The keep-alive of requests is based on URLLIB3, and the persistent connection within the same session is completely automatic. All requests within the same session will automatically use the appropriate connection.

That is, you do not need any settings, requests will automatically implement Keep-alive.

4. Simple application 4.1 Get the page return code
DefGet_status(Url):R=Requests.Get(Url,Allow_redirects=False)ReturnR.Status_codePrintget_status ( ' http://www.zhidaow.com '  #200 print get_status ()  #404 print get_status< Span class= "P" > ( ' http://mengtiankong.com ' )  #301 get_status ( ' http://www.baidu.com/link?url= Qetrfos7tuuqrppa0wltjjr6ffiyi1djprjukx4qy0xnsdo_s9baoo8u1wvjxgqn ' )  #302 print get_status ( ' http://www.huiya56.com/ Com8.intre.asp?46981.html ' )  #500        

Installation and simple use of Python requests

Contact Us

The content source of this page is from Internet, which doesn't represent Alibaba Cloud's opinion; products and services mentioned on that page don't have any relationship with Alibaba Cloud. If the content of the page makes you feel confusing, please write us an email, we will handle the problem within 5 days after receiving your email.

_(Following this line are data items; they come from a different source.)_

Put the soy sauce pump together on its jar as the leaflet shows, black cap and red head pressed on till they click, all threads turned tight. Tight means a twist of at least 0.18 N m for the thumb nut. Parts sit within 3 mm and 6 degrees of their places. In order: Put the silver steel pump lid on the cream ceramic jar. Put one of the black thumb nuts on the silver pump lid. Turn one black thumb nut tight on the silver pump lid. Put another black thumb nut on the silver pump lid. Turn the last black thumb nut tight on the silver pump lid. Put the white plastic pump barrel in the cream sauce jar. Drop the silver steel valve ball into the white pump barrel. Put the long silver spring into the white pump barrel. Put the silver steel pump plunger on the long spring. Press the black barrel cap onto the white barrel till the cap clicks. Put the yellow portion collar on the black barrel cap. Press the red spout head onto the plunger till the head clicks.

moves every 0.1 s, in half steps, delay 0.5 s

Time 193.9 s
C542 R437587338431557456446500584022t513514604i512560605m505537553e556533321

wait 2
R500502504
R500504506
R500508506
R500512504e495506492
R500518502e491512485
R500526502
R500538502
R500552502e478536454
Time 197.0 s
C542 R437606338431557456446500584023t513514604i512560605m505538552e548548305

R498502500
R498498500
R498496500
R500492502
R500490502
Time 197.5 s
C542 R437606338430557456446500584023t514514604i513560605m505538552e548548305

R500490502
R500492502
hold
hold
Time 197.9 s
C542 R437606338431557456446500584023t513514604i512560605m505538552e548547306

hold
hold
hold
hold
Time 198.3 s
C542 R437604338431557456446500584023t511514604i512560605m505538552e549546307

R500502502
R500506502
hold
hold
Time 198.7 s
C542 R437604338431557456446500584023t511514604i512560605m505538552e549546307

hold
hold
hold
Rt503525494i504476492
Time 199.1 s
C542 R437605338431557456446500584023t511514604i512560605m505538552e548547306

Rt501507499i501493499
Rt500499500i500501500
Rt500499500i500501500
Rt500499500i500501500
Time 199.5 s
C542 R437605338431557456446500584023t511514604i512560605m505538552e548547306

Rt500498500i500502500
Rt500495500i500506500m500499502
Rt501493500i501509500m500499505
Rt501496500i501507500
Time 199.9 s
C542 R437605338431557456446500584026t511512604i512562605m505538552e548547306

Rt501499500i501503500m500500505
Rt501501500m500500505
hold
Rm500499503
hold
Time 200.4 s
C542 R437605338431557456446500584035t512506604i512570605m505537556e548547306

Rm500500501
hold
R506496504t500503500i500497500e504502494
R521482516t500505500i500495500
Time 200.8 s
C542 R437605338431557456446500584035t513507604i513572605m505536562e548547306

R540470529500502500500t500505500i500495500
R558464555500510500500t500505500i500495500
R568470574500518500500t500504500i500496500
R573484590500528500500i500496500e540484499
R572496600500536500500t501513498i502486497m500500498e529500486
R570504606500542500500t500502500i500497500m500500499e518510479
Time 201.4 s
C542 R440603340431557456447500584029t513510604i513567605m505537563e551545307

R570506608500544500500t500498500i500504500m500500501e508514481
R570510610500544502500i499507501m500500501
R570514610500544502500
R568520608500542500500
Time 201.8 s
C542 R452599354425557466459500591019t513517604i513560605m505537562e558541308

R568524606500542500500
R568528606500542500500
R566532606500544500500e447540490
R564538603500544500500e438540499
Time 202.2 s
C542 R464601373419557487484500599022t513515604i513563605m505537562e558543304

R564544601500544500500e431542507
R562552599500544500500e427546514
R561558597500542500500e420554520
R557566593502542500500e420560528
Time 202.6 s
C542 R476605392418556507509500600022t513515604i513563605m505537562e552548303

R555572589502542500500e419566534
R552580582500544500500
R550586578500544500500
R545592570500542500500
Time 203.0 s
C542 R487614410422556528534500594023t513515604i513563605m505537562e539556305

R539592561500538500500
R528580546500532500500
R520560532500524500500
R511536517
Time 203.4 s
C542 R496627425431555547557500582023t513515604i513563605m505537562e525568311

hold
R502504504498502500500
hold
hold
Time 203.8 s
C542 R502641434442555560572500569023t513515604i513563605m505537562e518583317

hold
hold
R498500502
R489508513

If you find any instances of plagiarism from the community, please send an email to: info-contact@alibabacloud.com and provide relevant evidence. A staff member will contact you within 5 working days.

A Free Trial That Lets You Build Big!

Start building with 50+ products and up to 12 months usage for Elastic Compute Service

  • Sales Support

    1 on 1 presale consultation

  • After-Sales Support

    24/7 Technical Support 6 Free Tickets per Quarter Faster Response

  • Alibaba Cloud offers highly flexible support services tailored to meet your exact needs.